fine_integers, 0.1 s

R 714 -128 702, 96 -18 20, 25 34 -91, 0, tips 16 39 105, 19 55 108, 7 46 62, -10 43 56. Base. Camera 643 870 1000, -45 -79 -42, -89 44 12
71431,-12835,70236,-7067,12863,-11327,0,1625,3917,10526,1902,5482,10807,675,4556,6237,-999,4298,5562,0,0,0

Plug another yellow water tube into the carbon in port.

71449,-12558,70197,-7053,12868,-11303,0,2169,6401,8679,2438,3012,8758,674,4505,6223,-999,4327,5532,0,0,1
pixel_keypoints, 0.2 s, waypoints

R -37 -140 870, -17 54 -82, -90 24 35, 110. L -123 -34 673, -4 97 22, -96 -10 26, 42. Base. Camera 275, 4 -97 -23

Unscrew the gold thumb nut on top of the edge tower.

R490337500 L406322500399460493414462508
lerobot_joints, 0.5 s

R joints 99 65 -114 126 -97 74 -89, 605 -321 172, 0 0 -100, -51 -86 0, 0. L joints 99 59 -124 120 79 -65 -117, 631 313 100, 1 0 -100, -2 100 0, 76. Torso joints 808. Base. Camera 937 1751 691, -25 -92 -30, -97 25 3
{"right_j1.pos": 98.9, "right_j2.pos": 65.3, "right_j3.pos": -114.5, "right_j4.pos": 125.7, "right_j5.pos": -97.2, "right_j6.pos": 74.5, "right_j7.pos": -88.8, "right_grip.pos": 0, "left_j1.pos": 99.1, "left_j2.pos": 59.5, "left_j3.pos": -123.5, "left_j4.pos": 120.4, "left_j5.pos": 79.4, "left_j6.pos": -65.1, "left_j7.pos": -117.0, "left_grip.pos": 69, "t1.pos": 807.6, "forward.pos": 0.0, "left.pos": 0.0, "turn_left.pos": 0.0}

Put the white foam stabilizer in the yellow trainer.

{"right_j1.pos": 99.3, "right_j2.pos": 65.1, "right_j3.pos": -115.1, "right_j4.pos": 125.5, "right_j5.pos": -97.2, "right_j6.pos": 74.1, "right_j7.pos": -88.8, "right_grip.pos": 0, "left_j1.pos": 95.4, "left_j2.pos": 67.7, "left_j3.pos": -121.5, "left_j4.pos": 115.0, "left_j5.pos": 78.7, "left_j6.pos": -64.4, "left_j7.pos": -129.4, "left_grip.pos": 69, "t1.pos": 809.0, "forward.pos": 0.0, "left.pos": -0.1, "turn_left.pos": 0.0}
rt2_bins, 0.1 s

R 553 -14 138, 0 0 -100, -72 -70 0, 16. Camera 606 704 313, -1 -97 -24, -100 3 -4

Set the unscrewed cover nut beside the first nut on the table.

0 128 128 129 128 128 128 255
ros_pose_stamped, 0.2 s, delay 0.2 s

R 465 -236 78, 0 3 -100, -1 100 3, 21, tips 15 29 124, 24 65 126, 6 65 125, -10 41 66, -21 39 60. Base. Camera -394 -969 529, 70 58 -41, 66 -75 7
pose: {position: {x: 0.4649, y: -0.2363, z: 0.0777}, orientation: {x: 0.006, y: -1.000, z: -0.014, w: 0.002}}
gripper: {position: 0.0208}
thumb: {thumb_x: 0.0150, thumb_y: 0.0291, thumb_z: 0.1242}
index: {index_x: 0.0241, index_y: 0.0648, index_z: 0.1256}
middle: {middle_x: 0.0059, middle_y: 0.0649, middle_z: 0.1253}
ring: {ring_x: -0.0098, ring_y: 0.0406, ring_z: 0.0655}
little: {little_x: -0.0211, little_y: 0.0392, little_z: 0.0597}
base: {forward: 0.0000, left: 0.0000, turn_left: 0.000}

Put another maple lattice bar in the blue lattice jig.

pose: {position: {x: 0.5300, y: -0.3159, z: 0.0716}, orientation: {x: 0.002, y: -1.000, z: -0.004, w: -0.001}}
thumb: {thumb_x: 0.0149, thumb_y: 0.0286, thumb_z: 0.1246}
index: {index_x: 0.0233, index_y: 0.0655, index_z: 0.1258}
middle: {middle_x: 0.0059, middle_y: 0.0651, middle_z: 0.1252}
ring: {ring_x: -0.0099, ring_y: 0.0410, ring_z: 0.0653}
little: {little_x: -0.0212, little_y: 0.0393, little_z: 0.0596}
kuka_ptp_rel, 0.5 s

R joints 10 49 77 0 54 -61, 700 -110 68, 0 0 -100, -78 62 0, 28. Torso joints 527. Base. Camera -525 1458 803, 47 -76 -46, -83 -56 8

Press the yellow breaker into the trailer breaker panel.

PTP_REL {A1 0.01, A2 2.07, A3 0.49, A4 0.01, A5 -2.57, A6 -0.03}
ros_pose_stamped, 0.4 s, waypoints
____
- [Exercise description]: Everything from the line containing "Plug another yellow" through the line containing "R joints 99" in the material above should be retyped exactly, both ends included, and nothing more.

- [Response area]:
Plug another yellow water tube into the carbon in port.

71449,-12558,70197,-7053,12868,-11303,0,2169,6401,8679,2438,3012,8758,674,4505,6223,-999,4327,5532,0,0,1
pixel_keypoints, 0.2 s, waypoints

R -37 -140 870, -17 54 -82, -90 24 35, 110. L -123 -34 673, -4 97 22, -96 -10 26, 42. Base. Camera 275, 4 -97 -23

Unscrew the gold thumb nut on top of the edge tower.

R490337500 L406322500399460493414462508
lerobot_joints, 0.5 s

R joints 99 65 -114 126 -97 74 -89, 605 -321 172, 0 0 -100, -51 -86 0, 0. L joints 99 59 -124 120 79 -65 -117, 631 313 100, 1 0 -100, -2 100 0, 76. Torso joints 808. Base. Camera 937 1751 691, -25 -92 -30, -97 25 3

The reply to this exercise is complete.